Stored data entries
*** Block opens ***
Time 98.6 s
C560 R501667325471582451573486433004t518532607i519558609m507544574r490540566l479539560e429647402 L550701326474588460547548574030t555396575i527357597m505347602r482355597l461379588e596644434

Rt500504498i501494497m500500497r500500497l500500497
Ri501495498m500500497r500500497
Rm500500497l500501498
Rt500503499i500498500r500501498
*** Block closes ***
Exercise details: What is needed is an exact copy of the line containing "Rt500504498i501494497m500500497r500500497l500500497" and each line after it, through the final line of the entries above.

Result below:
Rt500504498i501494497m500500497r500500497l500500497
Ri501495498m500500497r500500497
Rm500500497l500501498
Rt500503499i500498500r500501498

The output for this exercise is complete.